Not really. It’s not that the code isn’t optimized. The inference algorithms ML needs are very specific and very compute intensive. So unfortunately it’s not a matter of a smart person fiddling with a few lines and bingo.
AI in general is a performance challenge on many levels.
Hi guys, v0.5.0 is a bit all over the place at the moment in terms of different models, general approach to how to get the data from Flame and back and so on.
Also most of the work I’m doing in that branch currently focused on being able to train it on one’s own data as it is becoming more and more an issue.
So I would not recommend to use v0.5.0 at the moment and I’ll give you a shout when its become something useful.
Actually PyTorch made quite a big progress on Apple silicon recently and its is not as slow as it used to be.
It looks that I need to take v0.4.3 a bit further and adopt it to newer versions of everything. I will try to wrap something that might work up from old branch and will give you guys a shout when its there to test.
Ok, should I try 0.4.3 then? I just tried 0.4.4 and it installs and then when I try to run it I get this:
/bin/bash: /Users/carl/Documents/flameTimewarpML/miniconda3/bin/conda: No such file or directory
/bin/bash: conda: command not found
Traceback (most recent call last):
File “/Users/carl/Documents/flameTimewarpML/bundle/inference_sequence.py”, line 3, in
import cv2
ModuleNotFoundError: No module named ‘cv2’
logout
EDIT: Ahh I see, there is only a linux version for 0.4.4
Just let me try to see if I can amend 0.4.3 quickly to be able to use new pytorch on Apple silicon. That might be easier, I’ll give you a shout when there’s something to test, hopefully over the weekend
Thanks @talosh!! We’ll test as soon as it’s ready!
For what it’s worth, when processing a 4k clip on 0.4.3 with a M2 Ultra Mac we found that it would utilize a single core. When halving the res of the same clip to 2k it processes using 6-cores, and when processing at 1/4 res it leverages 22-cores.
OpenCV has dropped suppertong exr files. I’ve found a code that reads uncompressed exr files and amended it to be able to write in pure python. No compression is supported but I think its fine for not having to maintain additional complicated dependencies.
I’ve been getting a CUDA error in Rocky Linux / Flame 2024.1.1 - TWML v0.5.0 dev.005. Wondering what the fix might be.

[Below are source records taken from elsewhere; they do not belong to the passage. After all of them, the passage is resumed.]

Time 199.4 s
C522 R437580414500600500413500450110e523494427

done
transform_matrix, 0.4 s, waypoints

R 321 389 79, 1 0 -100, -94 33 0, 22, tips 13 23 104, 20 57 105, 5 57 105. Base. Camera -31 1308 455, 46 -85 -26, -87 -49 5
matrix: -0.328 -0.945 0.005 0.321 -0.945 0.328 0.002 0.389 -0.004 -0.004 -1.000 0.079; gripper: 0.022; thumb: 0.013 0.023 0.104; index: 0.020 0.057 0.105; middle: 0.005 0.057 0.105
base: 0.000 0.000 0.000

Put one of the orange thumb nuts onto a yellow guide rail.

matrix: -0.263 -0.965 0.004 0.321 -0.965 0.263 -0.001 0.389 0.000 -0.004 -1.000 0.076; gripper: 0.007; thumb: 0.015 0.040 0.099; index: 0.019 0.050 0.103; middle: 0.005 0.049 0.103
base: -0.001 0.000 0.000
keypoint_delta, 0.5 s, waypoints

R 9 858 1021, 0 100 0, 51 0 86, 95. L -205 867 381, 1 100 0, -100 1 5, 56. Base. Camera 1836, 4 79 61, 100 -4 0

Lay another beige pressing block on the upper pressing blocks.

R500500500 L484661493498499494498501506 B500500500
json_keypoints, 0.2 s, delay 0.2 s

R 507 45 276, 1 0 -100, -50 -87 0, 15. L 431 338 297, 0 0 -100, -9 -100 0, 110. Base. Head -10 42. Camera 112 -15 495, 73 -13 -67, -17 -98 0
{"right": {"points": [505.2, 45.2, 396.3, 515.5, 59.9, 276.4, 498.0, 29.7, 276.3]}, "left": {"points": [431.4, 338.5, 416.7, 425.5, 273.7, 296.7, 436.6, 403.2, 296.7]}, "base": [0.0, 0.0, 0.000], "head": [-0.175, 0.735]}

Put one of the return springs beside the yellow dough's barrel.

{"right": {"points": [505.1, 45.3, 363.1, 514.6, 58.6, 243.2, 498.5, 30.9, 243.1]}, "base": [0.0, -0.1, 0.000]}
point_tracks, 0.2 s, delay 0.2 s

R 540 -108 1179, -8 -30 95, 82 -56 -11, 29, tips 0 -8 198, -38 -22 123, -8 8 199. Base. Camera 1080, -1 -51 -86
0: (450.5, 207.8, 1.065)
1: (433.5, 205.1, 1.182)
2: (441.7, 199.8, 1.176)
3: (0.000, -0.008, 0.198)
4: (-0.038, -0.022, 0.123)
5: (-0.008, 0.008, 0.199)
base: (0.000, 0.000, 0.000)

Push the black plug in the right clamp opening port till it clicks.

Tried converting the clip to HD, and restarting. No help.
Error: CUDA error: no kernel image is available for execution on the device
CUDA kernel error might be asynchronously reported at some other API call, so the stack trace below might be incorrect. For debugging consider passing CUDA_LAUNCH_BLOCKING=1.
Yeah, I still haven’t gotten it to work. Tried removing and re-installing. Something seems broken. Running RTX A5000, so I think it’s related to that. I can’t get the initial install to happen when starting Flame. Went through the steps @randy posted on LP, but no dice. Wondering if I criss-crossed the older version with the newer? Anyone know how to clear off the older version completely to get a fresh install?
I’m working on some sort of solution with enabling 0.4 branch to work on newer hardware / GPU’s.
It looks that it would be possible to have a bespoke python environment with all packages needed alongside with the one bundled in Flame using “conda-pack” (Conda-Pack — conda-pack 0.7.0 documentation)
If it works it would make it easier to get it working on new hardare
HI guys, I’ve made some progress into getting timewarp compatible with 2025 and did some tests on MacOS as well with very recent PyTorch 2.2
There’s still one function that has not been accelerated for Mac in PyTorch but the rest are.
Testing on the same 2k test sequence of 36 images 50% slowdown:
MacMini M2 Metal - 39 sec
MacMini CPU (single therad) - 121 sec
Linux P5000 - 16 sec
Linux CPU (single therad) - 158 sec
Training time on mac is still about 3 - 4 times slower comparing to Linux, due to incomplete backpropagation for nn.functional.grid_sample on Metal. But it is possible to train and finetune models as well.
I’ve made some progress with bringing old “interfaceless” Timewarp closer, and it has now training code as well.